You have spent more than 30 years in private equity; what has this new role taught you so far about our industry that you did not already know?

The BVCA, as the name implies, also represents venture capital investors in the UK, an area that up to now I was generally aware of but didn’t really know. Having been heavily involved in advocating the establishment of the Future Fund, VC is an area of private markets that I now understand much better.

ESG factors are playing an increasingly important role in how Silverfleet manages itself and its portfolio companies; in your view, what more could the private equity industry be doing to enhance its commitment to ESG?

Diversity and inclusion, sustainability and becoming carbon neutral are areas where there has already been increased focus from private equity. However there is a long journey ahead, where there will also be calls for more transparency and likely increased regulation.

How has lobbying alongside the BVCA helped Silverfleet navigate our own portfolio through the crisis? What are the biggest causes for lobbying where there is progress still to be made?

The BVCA tends to focus its efforts on lobbying in relation to matters that affect a wide range of its members and their portfolio companies, rather than on sector or company specific issues. EU state aid rules, for example, made it difficult despite our best efforts for PE-backed companies to access government backed loans during the pandemic. After the transition period ends there can hopefully be greater flexibility in this area for the worst affected businesses.
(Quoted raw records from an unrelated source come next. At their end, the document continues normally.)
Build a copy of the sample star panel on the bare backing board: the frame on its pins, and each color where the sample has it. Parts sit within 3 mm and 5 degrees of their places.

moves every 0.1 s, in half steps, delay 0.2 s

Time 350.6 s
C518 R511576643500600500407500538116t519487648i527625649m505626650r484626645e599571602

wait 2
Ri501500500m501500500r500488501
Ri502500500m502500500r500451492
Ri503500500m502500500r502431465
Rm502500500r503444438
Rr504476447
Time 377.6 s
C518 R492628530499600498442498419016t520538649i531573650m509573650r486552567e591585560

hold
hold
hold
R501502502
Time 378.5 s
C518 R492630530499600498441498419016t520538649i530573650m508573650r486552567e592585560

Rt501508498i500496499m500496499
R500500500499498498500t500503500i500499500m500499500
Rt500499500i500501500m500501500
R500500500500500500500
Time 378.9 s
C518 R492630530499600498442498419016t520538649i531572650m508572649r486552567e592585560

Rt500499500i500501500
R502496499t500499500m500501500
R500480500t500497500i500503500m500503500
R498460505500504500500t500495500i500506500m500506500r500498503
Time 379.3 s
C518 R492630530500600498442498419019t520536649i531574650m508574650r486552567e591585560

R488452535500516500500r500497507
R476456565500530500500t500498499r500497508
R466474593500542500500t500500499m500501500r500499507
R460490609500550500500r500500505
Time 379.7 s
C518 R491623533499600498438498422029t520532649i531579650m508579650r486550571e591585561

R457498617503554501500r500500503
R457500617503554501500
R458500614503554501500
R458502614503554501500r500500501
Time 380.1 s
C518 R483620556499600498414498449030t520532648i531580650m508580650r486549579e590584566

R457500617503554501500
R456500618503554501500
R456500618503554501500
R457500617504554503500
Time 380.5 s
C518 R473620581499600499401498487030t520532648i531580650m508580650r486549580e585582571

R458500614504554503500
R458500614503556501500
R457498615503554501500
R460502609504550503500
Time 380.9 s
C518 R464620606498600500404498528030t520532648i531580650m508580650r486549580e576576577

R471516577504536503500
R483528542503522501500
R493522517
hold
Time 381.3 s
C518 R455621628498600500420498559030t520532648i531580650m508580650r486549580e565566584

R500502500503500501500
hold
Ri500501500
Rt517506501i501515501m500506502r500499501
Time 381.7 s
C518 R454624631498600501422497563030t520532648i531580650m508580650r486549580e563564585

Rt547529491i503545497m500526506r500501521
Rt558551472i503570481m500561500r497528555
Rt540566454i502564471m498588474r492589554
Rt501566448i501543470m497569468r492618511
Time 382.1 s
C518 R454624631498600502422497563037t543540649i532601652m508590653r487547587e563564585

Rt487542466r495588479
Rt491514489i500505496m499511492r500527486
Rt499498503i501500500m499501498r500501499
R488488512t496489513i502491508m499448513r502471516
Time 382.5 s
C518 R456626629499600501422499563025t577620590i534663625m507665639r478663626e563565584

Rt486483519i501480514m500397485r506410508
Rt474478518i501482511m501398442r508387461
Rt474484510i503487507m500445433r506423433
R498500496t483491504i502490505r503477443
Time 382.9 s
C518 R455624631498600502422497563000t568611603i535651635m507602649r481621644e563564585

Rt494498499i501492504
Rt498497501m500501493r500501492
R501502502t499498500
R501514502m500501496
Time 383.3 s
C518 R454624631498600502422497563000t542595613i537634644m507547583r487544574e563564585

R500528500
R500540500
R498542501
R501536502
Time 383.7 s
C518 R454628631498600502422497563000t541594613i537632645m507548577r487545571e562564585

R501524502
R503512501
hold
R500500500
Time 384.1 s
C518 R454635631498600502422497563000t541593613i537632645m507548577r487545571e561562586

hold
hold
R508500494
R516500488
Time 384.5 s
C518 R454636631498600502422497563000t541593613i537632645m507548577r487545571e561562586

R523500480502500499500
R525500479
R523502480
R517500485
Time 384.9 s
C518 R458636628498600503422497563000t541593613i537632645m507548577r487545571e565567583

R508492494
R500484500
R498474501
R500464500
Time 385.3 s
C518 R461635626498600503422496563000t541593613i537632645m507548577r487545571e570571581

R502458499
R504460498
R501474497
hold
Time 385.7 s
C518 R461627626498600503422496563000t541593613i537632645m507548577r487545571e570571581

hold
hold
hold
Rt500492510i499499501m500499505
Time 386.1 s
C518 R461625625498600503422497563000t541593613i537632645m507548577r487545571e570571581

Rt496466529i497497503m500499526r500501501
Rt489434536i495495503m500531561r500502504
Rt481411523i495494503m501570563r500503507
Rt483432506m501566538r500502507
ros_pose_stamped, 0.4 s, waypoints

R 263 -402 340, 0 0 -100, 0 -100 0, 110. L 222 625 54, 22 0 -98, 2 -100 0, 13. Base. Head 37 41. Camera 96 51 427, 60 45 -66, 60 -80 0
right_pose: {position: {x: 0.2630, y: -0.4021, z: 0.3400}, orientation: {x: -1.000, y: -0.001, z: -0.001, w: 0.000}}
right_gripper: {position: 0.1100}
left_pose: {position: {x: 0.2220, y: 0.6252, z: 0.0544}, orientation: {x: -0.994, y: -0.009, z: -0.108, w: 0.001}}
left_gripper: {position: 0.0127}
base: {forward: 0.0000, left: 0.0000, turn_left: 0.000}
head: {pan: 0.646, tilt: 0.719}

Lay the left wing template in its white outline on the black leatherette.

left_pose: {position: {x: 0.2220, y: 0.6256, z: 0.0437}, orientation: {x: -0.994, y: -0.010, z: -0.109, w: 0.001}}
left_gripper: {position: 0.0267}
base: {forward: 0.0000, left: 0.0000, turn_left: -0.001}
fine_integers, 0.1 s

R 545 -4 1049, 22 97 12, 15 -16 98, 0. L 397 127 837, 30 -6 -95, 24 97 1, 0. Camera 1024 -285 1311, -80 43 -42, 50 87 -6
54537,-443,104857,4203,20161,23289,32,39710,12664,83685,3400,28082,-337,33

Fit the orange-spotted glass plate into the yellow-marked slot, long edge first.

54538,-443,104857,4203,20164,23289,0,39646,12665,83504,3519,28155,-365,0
Other areas we are focussing on include trying to make it possible for DC pension funds to invest in private markets. In the short term, however, there is also the matter of changes to capital gains taxation and any knock-on consequences there may be for carried interest.

During your time with the Firm, what has been the most interesting or challenging deal that you’ve worked on?

The investment in TMF was without doubt the one with the greatest number of issues to overcome. On entry it involved closing a deal where an important part of the business still needed to receive a change of control approval from the CSSF in Luxembourg. It involved making over 50 add-on deals but first the SEC and Prudential needed to agree to a protocol that allowed KPMG to sell businesses to us while maintaining auditor independence. And finally the exit closed in exceptionally shaky financial markets - two weeks after Lehman Brothers had gone bust. There were a few other material bumps on the road too but in the end we generated a gross MoC of 6.2x – a great result for the Firm.

What do you think are the key elements underpinning Silverfleet’s long and successful 30+ year track record? What have been the pivotal moments for the Firm?

2020 has illustrated that there is a lot to be said for a portfolio that is carefully selected but that is also deliberately diversified by sector and by geography. It is why the current portfolio has been resilient in the face of a global pandemic causing huge short-term falls in economic activity. We were one of the early movers in terms of opening offices across Europe which allowed that strategy to be implemented. Furthermore, spinning the firm out of Prudential plc in 2007 was a pivotal event as it allowed us to diversify our sources of funding.

Your recent support for The Big Issue through donating your daily commute expenses has inspired others across the industry to follow suit. How do you think Covid will change the way private equity works directly with charities? Do you think firms providing short-term support (eg. supply of masks) will create a trade-off between establishing longer term partnerships with charities?

Charities depend on long-term support as well as from one-off benefaction. The latter, while very welcome, is of limited use without the foundation provided by multi-year relationships. However, the spontaneous generosity shown this year by many PE firms to charities in their communities will maybe kick start something longer term.